Quantcast

The Second Avenue subway is on the verge of completion. What’s next for the MTA?

After nearly 100 years of anticipation, the Second Avenue Subway is nearing completion. What else is the MTA working on?
After nearly 100 years of anticipation, the Second Avenue Subway is nearing completion. What else is the MTA working on? Photo Credit: Theodore Parisienne

“What made this nation this nation? What made this state this state? It’s what we built. It’s what we created.”

Thus proclaimed Gov. Andrew Cuomo this weekend, after numerous visits to make sure New York City’s most elusive public construction project was finally, finally on the verge of becoming real: the Second Avenue subway.

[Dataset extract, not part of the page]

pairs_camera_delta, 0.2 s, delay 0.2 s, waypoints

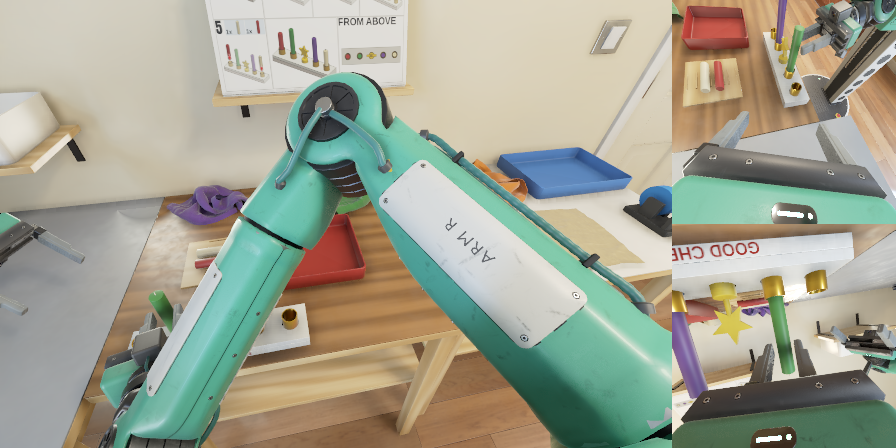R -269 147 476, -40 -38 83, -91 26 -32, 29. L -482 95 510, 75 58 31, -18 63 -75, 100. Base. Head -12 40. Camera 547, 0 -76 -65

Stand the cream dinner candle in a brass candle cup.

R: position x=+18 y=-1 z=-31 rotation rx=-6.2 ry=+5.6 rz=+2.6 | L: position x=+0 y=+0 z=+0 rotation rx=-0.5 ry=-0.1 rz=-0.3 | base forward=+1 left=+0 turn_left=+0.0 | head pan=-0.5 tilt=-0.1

After nearly 100 years, the day of reckoning has finally come. The MTA is racing against an end-of-year deadline to finish the first phase of the project, the first line extension in decades besides the new Hudson Yards 7 stop.

MTA chairman Thomas Prendergast said Monday that he is “cautiously optimistic” that the deadline will be met. That kind of will-they-won’t-they has brought Prendergast’s boss, Cuomo, down from Albany, for multiple site visits where, as he said on The Cats Roundtable with John Catsimatidis, he was making his presence felt by the contractors. He was throwing his weight around. Put another way: There better not be any screwups under his watch because a new age of public construction had dawned in New York State.

Over the past year and a half, Cuomo said he had “taken a personal hands-on approach, and that’s the only way you get things built.” Without making any unbreakable promises, he allowed that if he had to “bet . . . and it was even money, I would bet that we make it.”

So Cuomo has now directed all eyes to the east side of Manhattan, to see whether the first trains will run on fresh tracks by New Year’s Day. But whether they do, what happens next?

The once and future subway line

First proposed during the Roaring 20s, the Second Avenue line was meant to be a muscular addition to the system’s capacity, bustling with passenger activity and energy from Hanover Square to East Harlem or beyond.

That was the plan. Then the 20th century happened.

Plans were shelved during the Great Depression and World War II. Federal funds were allocated in the 1970s, but the city’s fiscal crisis put the project on hold again.

After nearly 100 years of stops and starts and delays, we’re left not with a bold new line running the length of the world’s busiest island, but a $4.5 billion extension of the Q line three stops to 96th.

That is what all the hullaballoo is about, the peerless victory that a determined Cuomo and others are edging toward declaring.

To be fair, this is certainly a monumental achievement in MTA-land. Life will be more convenient for the 200,000 daily riders the line is likely to serve, and the 4-5-6 line — currently the city’s busiest — will finally have some breathing room.

But there will be plenty of work left to do.

What’s next?

Earlier this year, the MTA dedicated funds for the second phase of the line up to 125th. Officials and residents will have to continue to be as diligent to see that the next 30 blocks don’t take a century — and that the extension south is finished sometime before global warming eats away at Manhattan’s tip.

There are other megaprojects for NYC to turn its attention to as well — starting with the $10 billion East Side Access project which includes nearly two miles of new tunneling to bring the LIRR to Grand Central Station, reshaping travel to and from LI.

As NYC’s population expands and the subways continue to be the place of first and last resort for city travel, the MTA also will need to devote resources to everyday commutes.

Statistics relased at Monday’s MTA board meeting show many lines are racked with delays; car-related delay incidents have become more common over the past year. MTA spokesman Kevin Ortiz says one reason is the aging train fleet, with some cars from the so-called “legacy fleet” dating to the 1960s. Some new cars are on order.

Ortiz points to train failure numbers from the ’80s, when failures were nearly twice as likely following a period of disinvestment in the system.

That tradition of disinvestment can’t be allowed to continue, as we head into another period of growth for the subway system.

Moving the goalposts won’t provide any actual relief for commuters who breath down each others’ necks every morning and night. Cuomo and the MTA will need to be vigilant about projects large and small, beyond Second Avenue.